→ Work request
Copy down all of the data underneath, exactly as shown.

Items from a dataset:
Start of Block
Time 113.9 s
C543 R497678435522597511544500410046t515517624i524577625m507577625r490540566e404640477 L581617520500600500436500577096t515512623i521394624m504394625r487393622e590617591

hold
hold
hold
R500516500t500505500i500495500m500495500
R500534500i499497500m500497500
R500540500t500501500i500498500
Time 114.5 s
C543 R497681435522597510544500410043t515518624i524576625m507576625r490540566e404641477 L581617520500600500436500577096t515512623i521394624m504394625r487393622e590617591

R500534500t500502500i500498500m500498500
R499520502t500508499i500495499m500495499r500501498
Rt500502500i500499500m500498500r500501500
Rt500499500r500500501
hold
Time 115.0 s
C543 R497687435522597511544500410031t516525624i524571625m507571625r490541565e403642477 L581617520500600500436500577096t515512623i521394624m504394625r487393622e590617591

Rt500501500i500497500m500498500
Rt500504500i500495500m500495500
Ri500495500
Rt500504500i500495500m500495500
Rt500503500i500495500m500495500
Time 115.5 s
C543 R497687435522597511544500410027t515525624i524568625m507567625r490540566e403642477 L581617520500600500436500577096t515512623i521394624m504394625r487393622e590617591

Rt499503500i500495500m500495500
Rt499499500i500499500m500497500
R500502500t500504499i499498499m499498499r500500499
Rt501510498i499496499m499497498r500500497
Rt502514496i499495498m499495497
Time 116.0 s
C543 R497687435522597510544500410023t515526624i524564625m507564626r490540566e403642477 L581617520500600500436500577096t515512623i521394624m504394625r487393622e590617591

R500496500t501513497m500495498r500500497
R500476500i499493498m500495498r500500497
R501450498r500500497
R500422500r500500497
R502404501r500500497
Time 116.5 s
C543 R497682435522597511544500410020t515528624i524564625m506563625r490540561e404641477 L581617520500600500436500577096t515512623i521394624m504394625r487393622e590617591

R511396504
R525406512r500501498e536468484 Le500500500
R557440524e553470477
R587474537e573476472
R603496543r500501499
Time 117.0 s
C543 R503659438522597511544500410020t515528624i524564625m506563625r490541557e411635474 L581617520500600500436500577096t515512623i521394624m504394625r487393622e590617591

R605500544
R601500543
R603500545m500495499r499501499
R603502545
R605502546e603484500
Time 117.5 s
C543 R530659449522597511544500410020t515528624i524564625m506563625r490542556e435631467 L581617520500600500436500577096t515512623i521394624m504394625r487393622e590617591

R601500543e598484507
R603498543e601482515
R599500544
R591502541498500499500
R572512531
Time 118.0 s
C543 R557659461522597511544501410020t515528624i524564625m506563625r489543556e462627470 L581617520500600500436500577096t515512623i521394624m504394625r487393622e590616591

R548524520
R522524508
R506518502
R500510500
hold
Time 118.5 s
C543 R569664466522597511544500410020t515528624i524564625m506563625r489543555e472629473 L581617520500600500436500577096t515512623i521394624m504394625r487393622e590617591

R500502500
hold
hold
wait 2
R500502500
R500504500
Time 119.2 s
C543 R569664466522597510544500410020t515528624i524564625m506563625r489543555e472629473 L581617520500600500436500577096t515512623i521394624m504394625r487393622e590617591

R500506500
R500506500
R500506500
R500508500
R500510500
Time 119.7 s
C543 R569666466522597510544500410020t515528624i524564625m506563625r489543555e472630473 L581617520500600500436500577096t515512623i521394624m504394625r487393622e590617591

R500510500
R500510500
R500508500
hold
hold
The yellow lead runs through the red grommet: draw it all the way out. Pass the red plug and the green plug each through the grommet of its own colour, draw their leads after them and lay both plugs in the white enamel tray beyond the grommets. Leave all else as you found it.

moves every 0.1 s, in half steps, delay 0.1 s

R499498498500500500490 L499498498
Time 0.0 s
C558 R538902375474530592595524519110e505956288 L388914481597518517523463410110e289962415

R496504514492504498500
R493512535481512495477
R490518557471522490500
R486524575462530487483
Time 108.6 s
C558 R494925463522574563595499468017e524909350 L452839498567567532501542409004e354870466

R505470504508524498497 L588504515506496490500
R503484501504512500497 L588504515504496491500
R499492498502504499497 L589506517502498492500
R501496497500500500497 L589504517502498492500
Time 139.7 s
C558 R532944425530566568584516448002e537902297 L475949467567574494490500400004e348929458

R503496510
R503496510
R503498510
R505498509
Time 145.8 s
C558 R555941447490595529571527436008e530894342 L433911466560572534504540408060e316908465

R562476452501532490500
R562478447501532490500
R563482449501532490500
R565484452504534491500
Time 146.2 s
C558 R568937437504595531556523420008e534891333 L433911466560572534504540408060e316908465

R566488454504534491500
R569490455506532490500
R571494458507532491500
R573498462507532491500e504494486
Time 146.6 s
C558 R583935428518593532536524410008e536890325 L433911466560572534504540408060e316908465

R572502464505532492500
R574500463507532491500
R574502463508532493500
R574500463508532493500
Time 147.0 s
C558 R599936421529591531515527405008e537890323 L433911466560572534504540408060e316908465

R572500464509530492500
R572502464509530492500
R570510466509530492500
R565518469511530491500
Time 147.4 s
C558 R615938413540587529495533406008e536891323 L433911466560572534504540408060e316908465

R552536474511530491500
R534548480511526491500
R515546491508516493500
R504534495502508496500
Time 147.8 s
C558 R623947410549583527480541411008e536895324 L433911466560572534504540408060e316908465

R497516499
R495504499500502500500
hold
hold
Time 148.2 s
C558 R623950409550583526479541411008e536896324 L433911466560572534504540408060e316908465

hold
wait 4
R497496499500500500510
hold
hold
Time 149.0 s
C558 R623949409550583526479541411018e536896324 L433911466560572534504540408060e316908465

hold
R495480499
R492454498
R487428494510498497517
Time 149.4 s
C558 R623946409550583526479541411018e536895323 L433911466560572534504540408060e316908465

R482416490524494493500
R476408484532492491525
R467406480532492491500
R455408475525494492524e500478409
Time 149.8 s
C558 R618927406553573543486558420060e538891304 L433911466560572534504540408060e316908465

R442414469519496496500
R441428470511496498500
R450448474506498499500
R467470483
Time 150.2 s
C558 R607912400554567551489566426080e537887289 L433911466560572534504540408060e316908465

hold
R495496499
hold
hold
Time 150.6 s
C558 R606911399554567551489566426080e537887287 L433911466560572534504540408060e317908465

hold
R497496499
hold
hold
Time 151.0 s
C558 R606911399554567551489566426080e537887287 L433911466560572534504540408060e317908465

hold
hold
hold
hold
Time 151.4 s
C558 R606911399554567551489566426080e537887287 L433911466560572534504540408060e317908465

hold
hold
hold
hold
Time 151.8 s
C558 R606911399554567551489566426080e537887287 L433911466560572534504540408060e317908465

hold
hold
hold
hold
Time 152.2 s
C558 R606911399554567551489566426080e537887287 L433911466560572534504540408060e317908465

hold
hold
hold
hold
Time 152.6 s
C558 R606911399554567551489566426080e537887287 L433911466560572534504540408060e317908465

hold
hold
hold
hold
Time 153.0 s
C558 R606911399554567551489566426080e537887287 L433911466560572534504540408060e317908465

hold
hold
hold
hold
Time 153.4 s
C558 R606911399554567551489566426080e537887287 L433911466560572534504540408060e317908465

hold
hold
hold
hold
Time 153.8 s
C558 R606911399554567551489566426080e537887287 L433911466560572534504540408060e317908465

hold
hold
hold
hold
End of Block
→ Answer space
Time 113.9 s
C543 R497678435522597511544500410046t515517624i524577625m507577625r490540566e404640477 L581617520500600500436500577096t515512623i521394624m504394625r487393622e590617591

hold
hold
hold
R500516500t500505500i500495500m500495500
R500534500i499497500m500497500
R500540500t500501500i500498500
Time 114.5 s
C543 R497681435522597510544500410043t515518624i524576625m507576625r490540566e404641477 L581617520500600500436500577096t515512623i521394624m504394625r487393622e590617591

R500534500t500502500i500498500m500498500
R499520502t500508499i500495499m500495499r500501498
Rt500502500i500499500m500498500r500501500
Rt500499500r500500501
hold
Time 115.0 s
C543 R497687435522597511544500410031t516525624i524571625m507571625r490541565e403642477 L581617520500600500436500577096t515512623i521394624m504394625r487393622e590617591

Rt500501500i500497500m500498500
Rt500504500i500495500m500495500
Ri500495500
Rt500504500i500495500m500495500
Rt500503500i500495500m500495500
Time 115.5 s
C543 R497687435522597511544500410027t515525624i524568625m507567625r490540566e403642477 L581617520500600500436500577096t515512623i521394624m504394625r487393622e590617591

Rt499503500i500495500m500495500
Rt499499500i500499500m500497500
R500502500t500504499i499498499m499498499r500500499
Rt501510498i499496499m499497498r500500497
Rt502514496i499495498m499495497
Time 116.0 s
C543 R497687435522597510544500410023t515526624i524564625m507564626r490540566e403642477 L581617520500600500436500577096t515512623i521394624m504394625r487393622e590617591

R500496500t501513497m500495498r500500497
R500476500i499493498m500495498r500500497
R501450498r500500497
R500422500r500500497
R502404501r500500497
Time 116.5 s
C543 R497682435522597511544500410020t515528624i524564625m506563625r490540561e404641477 L581617520500600500436500577096t515512623i521394624m504394625r487393622e590617591

R511396504
R525406512r500501498e536468484 Le500500500
R557440524e553470477
R587474537e573476472
R603496543r500501499
Time 117.0 s
C543 R503659438522597511544500410020t515528624i524564625m506563625r490541557e411635474 L581617520500600500436500577096t515512623i521394624m504394625r487393622e590617591

R605500544
R601500543
R603500545m500495499r499501499
R603502545
R605502546e603484500
Time 117.5 s
C543 R530659449522597511544500410020t515528624i524564625m506563625r490542556e435631467 L581617520500600500436500577096t515512623i521394624m504394625r487393622e590617591

R601500543e598484507
R603498543e601482515
R599500544
R591502541498500499500
R572512531
Time 118.0 s
C543 R557659461522597511544501410020t515528624i524564625m506563625r489543556e462627470 L581617520500600500436500577096t515512623i521394624m504394625r487393622e590616591

R548524520
R522524508
R506518502
R500510500
hold
Time 118.5 s
C543 R569664466522597511544500410020t515528624i524564625m506563625r489543555e472629473 L581617520500600500436500577096t515512623i521394624m504394625r487393622e590617591

R500502500
hold
hold
wait 2
R500502500
R500504500
Time 119.2 s
C543 R569664466522597510544500410020t515528624i524564625m506563625r489543555e472629473 L581617520500600500436500577096t515512623i521394624m504394625r487393622e590617591

R500506500
R500506500
R500506500
R500508500
R500510500
Time 119.7 s
C543 R569666466522597510544500410020t515528624i524564625m506563625r489543555e472630473 L581617520500600500436500577096t515512623i521394624m504394625r487393622e590617591

R500510500
R500510500
R500508500
hold
hold
The yellow lead runs through the red grommet: draw it all the way out. Pass the red plug and the green plug each through the grommet of its own colour, draw their leads after them and lay both plugs in the white enamel tray beyond the grommets. Leave all else as you found it.

moves every 0.1 s, in half steps, delay 0.1 s

R499498498500500500490 L499498498
Time 0.0 s
C558 R538902375474530592595524519110e505956288 L388914481597518517523463410110e289962415

R496504514492504498500
R493512535481512495477
R490518557471522490500
R486524575462530487483
Time 108.6 s
C558 R494925463522574563595499468017e524909350 L452839498567567532501542409004e354870466

R505470504508524498497 L588504515506496490500
R503484501504512500497 L588504515504496491500
R499492498502504499497 L589506517502498492500
R501496497500500500497 L589504517502498492500
Time 139.7 s
C558 R532944425530566568584516448002e537902297 L475949467567574494490500400004e348929458

R503496510
R503496510
R503498510
R505498509
Time 145.8 s
C558 R555941447490595529571527436008e530894342 L433911466560572534504540408060e316908465

R562476452501532490500
R562478447501532490500
R563482449501532490500
R565484452504534491500
Time 146.2 s
C558 R568937437504595531556523420008e534891333 L433911466560572534504540408060e316908465

R566488454504534491500
R569490455506532490500
R571494458507532491500
R573498462507532491500e504494486
Time 146.6 s
C558 R583935428518593532536524410008e536890325 L433911466560572534504540408060e316908465

R572502464505532492500
R574500463507532491500
R574502463508532493500
R574500463508532493500
Time 147.0 s
C558 R599936421529591531515527405008e537890323 L433911466560572534504540408060e316908465

R572500464509530492500
R572502464509530492500
R570510466509530492500
R565518469511530491500
Time 147.4 s
C558 R615938413540587529495533406008e536891323 L433911466560572534504540408060e316908465

R552536474511530491500
R534548480511526491500
R515546491508516493500
R504534495502508496500
Time 147.8 s
C558 R623947410549583527480541411008e536895324 L433911466560572534504540408060e316908465

R497516499
R495504499500502500500
hold
hold
Time 148.2 s
C558 R623950409550583526479541411008e536896324 L433911466560572534504540408060e316908465

hold
wait 4
R497496499500500500510
hold
hold
Time 149.0 s
C558 R623949409550583526479541411018e536896324 L433911466560572534504540408060e316908465

hold
R495480499
R492454498
R487428494510498497517
Time 149.4 s
C558 R623946409550583526479541411018e536895323 L433911466560572534504540408060e316908465

R482416490524494493500
R476408484532492491525
R467406480532492491500
R455408475525494492524e500478409
Time 149.8 s
C558 R618927406553573543486558420060e538891304 L433911466560572534504540408060e316908465

R442414469519496496500
R441428470511496498500
R450448474506498499500
R467470483
Time 150.2 s
C558 R607912400554567551489566426080e537887289 L433911466560572534504540408060e316908465

hold
R495496499
hold
hold
Time 150.6 s
C558 R606911399554567551489566426080e537887287 L433911466560572534504540408060e317908465

hold
R497496499
hold
hold
Time 151.0 s
C558 R606911399554567551489566426080e537887287 L433911466560572534504540408060e317908465

hold
hold
hold
hold
Time 151.4 s
C558 R606911399554567551489566426080e537887287 L433911466560572534504540408060e317908465

hold
hold
hold
hold
Time 151.8 s
C558 R606911399554567551489566426080e537887287 L433911466560572534504540408060e317908465

hold
hold
hold
hold
Time 152.2 s
C558 R606911399554567551489566426080e537887287 L433911466560572534504540408060e317908465

hold
hold
hold
hold
Time 152.6 s
C558 R606911399554567551489566426080e537887287 L433911466560572534504540408060e317908465

hold
hold
hold
hold
Time 153.0 s
C558 R606911399554567551489566426080e537887287 L433911466560572534504540408060e317908465

hold
hold
hold
hold
Time 153.4 s
C558 R606911399554567551489566426080e537887287 L433911466560572534504540408060e317908465

hold
hold
hold
hold
Time 153.8 s
C558 R606911399554567551489566426080e537887287 L433911466560572534504540408060e317908465

hold
hold
hold
hold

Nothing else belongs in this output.